おかしいなあ。特に引かれるようなことは言ってないと思うんだが。
「そんな多くのスポーツを経験してるとは凄いな」
堀北に引かれた原因を考えていると、綾小路に声をかけられた。
俺のスポーツ経験の豊富さに感心してくれてるようだ。
よし、このまま自己紹介して交流を深めるぞ。
「ありがとう。俺の名前は界外帝人。よろしく」
「綾小路清隆だ。よろしく頼む」
やったぜ。とうとう男子から直接名前を教えてもらったぞ。
なんだか綾小路とは仲良くなれそうな気がする。根拠はないけれど。
後で連絡先を聞いておこう。
「そういえば堀北は何で俺のスポーツ経験なんて聞いたんだ?」
綾小路との自己紹介を終えたところで、堀北に質問の意図を聞いてみる。
「アスリートのような体つきをしてたからよ」
「なるほど。
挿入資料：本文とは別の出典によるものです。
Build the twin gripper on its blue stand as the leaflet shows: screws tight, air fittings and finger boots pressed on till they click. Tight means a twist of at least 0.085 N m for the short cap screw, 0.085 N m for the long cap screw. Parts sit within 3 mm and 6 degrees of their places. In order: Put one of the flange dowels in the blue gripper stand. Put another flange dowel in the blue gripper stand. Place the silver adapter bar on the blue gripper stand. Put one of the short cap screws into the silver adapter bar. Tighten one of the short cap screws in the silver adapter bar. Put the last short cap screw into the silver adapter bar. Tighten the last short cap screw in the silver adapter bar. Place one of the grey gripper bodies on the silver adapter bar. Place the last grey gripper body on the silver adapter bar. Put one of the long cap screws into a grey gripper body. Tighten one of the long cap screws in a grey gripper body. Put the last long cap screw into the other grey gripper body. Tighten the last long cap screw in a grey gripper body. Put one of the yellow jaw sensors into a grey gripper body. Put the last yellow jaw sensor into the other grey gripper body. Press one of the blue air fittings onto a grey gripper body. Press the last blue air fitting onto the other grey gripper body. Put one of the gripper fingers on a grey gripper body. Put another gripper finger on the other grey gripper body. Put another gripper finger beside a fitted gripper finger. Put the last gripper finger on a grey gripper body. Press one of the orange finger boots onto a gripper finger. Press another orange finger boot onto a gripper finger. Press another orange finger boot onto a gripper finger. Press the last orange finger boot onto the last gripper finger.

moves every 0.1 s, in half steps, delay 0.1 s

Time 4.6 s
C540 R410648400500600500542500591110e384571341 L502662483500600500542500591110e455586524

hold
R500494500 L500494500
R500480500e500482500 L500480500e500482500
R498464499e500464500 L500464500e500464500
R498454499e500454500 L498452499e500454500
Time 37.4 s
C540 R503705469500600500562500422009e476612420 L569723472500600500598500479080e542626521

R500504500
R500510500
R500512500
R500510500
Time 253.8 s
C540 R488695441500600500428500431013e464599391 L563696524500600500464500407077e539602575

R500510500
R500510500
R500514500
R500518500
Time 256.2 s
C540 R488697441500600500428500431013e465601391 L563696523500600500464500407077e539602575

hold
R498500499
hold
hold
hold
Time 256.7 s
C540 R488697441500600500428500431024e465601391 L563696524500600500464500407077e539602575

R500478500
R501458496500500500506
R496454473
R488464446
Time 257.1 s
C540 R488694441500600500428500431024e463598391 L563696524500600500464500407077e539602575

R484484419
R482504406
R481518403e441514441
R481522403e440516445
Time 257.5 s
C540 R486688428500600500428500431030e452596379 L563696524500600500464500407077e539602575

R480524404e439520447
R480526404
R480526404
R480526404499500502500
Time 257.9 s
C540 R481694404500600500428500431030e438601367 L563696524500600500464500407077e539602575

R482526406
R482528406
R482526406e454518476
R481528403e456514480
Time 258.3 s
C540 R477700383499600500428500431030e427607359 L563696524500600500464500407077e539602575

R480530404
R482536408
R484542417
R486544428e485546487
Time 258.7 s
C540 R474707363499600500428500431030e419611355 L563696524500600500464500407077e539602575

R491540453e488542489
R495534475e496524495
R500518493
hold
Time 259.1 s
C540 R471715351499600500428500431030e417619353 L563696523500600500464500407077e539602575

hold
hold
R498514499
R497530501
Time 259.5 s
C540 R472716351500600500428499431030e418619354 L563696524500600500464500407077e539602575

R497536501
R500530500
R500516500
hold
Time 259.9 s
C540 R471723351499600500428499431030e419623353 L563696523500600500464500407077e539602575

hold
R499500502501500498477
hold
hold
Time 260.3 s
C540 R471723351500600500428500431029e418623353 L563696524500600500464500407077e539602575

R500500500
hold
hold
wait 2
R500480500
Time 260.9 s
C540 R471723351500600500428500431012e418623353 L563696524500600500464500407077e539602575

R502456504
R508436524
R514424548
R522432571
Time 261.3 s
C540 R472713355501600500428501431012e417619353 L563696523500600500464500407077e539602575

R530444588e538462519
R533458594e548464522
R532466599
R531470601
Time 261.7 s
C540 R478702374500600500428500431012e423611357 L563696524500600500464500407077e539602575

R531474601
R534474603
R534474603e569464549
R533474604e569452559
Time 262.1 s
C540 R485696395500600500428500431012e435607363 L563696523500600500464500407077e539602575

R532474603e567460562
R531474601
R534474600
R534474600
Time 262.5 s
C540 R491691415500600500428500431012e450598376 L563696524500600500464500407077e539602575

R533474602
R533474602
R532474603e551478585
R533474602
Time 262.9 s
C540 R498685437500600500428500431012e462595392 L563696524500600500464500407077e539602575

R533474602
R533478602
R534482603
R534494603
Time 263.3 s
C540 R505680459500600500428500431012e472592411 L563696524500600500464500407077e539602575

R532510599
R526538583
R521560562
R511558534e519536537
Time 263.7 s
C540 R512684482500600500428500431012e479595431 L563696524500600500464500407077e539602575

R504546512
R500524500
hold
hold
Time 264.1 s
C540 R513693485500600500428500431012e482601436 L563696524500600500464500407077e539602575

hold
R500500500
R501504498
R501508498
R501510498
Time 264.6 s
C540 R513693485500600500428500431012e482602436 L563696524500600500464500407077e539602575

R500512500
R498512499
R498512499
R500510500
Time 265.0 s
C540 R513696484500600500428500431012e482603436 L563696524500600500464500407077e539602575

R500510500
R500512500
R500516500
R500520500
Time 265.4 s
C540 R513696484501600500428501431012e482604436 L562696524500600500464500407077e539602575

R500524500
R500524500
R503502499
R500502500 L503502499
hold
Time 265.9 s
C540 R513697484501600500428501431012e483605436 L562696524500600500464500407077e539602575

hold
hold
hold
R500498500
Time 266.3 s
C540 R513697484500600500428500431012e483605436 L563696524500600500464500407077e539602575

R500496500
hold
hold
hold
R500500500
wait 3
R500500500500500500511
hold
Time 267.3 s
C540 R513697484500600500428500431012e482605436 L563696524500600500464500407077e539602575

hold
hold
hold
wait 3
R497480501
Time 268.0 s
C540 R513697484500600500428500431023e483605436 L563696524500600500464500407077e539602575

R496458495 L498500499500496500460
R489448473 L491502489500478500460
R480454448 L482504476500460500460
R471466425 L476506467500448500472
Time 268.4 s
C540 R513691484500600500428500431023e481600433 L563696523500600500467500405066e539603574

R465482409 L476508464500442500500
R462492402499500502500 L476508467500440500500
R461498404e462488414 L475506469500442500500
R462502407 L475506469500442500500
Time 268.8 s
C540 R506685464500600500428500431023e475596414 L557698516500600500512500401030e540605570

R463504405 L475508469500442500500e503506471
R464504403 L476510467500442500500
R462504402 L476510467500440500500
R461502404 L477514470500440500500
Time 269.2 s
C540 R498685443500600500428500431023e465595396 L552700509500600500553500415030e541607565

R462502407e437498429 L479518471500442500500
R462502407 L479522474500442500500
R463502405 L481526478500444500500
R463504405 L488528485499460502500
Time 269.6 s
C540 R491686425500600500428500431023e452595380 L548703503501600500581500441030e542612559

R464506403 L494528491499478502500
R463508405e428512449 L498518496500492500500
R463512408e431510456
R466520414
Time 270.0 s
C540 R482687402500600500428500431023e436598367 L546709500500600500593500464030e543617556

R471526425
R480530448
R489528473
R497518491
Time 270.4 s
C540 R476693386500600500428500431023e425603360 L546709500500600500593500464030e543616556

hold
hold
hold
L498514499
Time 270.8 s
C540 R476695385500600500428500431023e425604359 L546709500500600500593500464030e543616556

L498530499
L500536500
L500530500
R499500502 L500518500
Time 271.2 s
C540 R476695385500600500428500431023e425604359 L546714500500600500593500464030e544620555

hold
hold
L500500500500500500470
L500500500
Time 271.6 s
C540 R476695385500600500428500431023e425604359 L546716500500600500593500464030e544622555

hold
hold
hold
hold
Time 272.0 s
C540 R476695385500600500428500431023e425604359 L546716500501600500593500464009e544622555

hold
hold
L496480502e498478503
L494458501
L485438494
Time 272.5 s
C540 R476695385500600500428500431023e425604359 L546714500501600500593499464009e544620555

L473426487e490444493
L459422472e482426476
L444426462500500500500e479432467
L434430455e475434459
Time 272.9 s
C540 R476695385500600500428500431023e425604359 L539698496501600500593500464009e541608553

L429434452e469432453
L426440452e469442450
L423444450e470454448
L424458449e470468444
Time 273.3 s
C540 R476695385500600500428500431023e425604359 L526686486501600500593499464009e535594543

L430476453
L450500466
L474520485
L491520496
堀北は筋肉フェチなのか」
「違うわ」
速攻で否定された。
「よーし、お前ら集合しろ」
マッチョ体型のおっさん教師が集合をかけ授業が始まる。
何だかPK学園にいそうな体育教師だな。
「見学者は16人か。随分と多いようだが、まぁいいだろう。準備体操を終えたら、早速泳いでもらう」
「あの、俺あんまり泳げないんですけど……」
「俺が担当するからには、必ず夏まで泳げるようにしてやる。安心しろ」
「どうせ海なんて行かないし、無理して泳げるようにならなくてもいいんですけど」
「そうはいかん。今は苦手でも構わんが、克服はさせる。泳げるようになれば必ず役に立つからな。必ず、な」
教師の説明が終わり、全員で準備体操を始める。それから50mほど流して泳ぐように指示される。
俺は綾小路と一緒に軽く泳ぎ、全員が終えるのを待った。
「とりあえずほとんどの者が泳げるようだな。では早速だがこれから競争をする。男女別50m自由形だ」
自由形だと? つまりフリー。
フリーしか泳がない俺にうってつけの競争じゃないか。ふふふ、勝ったな。
「急ににやついてどうしたの? 気味が悪いのだけれど」
堀北が何か言ってるようだが気にしない。
久しぶりに水に飢えてやろうじゃないか。
「1位になった生徒には、俺から特別ボーナス、5000ポイントを支給しよう。一番遅かった者は、補習を受けさせるからな」
しかも1位に5000ポイントの特別ボーナスだと。
今日はついてるな。堀北、綾小路と交流を深め、5000ポイントもゲットときた。
「堀北、綾小路」
「なに?」
「どうした?」
「明日の昼食奢ってやる。好きなもの頼んでいいぞ」
「え、いいのか?」
「大した自信ね。もう勝った気でいるのかしら」
「俺に勝てるのは俺だけだからな」
30分後。頭を抱えて崩れている少年がいた。ていうか俺だった。
俺は予選を圧勝したものの、決勝では高円寺に競り負け、僅差の2位でレースを終えた。
「惜しかったな」
顔をあげられない俺を綾小路が慰めてくれている。
ちなみに綾小路は予選で10位だったようだ。
「哀れね」
「うっ……」
「俺に勝てるのは俺だけ、だったかしら」
堀北が嘲笑しながら俺を見下ろしている。
死にたい……。
なんであんな調子に乗ったこと言ってしまったんだ。クラスメイトと会話が出来て浮かれていたんだろうな。
ていうかあの金髪、速すぎだろ。Wi-Fiの電波を気にしていそうな奴に似てるくせに。
「界外くん」
「……はい」
「明日、お昼楽しみにしてるわ」
「……はい」
明日はクラスメイトと一緒にランチだ。
嬉しいなあ。ははは。はぁ……。